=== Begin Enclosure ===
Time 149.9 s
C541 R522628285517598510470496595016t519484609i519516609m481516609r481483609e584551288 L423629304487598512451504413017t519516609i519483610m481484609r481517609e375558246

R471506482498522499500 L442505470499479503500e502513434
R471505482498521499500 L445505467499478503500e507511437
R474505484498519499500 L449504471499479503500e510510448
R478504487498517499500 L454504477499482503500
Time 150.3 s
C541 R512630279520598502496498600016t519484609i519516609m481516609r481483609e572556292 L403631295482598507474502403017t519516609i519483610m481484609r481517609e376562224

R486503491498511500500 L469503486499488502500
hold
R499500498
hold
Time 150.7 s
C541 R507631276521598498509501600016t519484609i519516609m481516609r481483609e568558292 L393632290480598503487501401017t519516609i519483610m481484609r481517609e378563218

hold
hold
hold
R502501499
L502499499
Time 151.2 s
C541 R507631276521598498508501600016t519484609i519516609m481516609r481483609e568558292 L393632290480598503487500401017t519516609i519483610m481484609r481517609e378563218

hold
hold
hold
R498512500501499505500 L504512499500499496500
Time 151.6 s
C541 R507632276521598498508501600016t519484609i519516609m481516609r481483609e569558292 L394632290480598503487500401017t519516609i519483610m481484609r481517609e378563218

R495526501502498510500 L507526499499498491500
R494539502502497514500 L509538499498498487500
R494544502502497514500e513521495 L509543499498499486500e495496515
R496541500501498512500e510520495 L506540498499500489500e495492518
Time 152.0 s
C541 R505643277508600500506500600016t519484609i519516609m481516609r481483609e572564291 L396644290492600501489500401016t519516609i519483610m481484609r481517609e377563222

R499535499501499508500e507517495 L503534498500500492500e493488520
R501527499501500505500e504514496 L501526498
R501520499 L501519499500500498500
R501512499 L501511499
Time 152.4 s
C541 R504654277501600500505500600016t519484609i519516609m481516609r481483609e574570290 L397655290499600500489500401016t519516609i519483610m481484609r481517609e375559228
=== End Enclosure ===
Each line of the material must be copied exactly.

Time 149.9 s
C541 R522628285517598510470496595016t519484609i519516609m481516609r481483609e584551288 L423629304487598512451504413017t519516609i519483610m481484609r481517609e375558246

R471506482498522499500 L442505470499479503500e502513434
R471505482498521499500 L445505467499478503500e507511437
R474505484498519499500 L449504471499479503500e510510448
R478504487498517499500 L454504477499482503500
Time 150.3 s
C541 R512630279520598502496498600016t519484609i519516609m481516609r481483609e572556292 L403631295482598507474502403017t519516609i519483610m481484609r481517609e376562224

R486503491498511500500 L469503486499488502500
hold
R499500498
hold
Time 150.7 s
C541 R507631276521598498509501600016t519484609i519516609m481516609r481483609e568558292 L393632290480598503487501401017t519516609i519483610m481484609r481517609e378563218

hold
hold
hold
R502501499
L502499499
Time 151.2 s
C541 R507631276521598498508501600016t519484609i519516609m481516609r481483609e568558292 L393632290480598503487500401017t519516609i519483610m481484609r481517609e378563218

hold
hold
hold
R498512500501499505500 L504512499500499496500
Time 151.6 s
C541 R507632276521598498508501600016t519484609i519516609m481516609r481483609e569558292 L394632290480598503487500401017t519516609i519483610m481484609r481517609e378563218

R495526501502498510500 L507526499499498491500
R494539502502497514500 L509538499498498487500
R494544502502497514500e513521495 L509543499498499486500e495496515
R496541500501498512500e510520495 L506540498499500489500e495492518
Time 152.0 s
C541 R505643277508600500506500600016t519484609i519516609m481516609r481483609e572564291 L396644290492600501489500401016t519516609i519483610m481484609r481517609e377563222

R499535499501499508500e507517495 L503534498500500492500e493488520
R501527499501500505500e504514496 L501526498
R501520499 L501519499500500498500
R501512499 L501511499
Time 152.4 s
C541 R504654277501600500505500600016t519484609i519516609m481516609r481483609e574570290 L397655290499600500489500401016t519516609i519483610m481484609r481517609e375559228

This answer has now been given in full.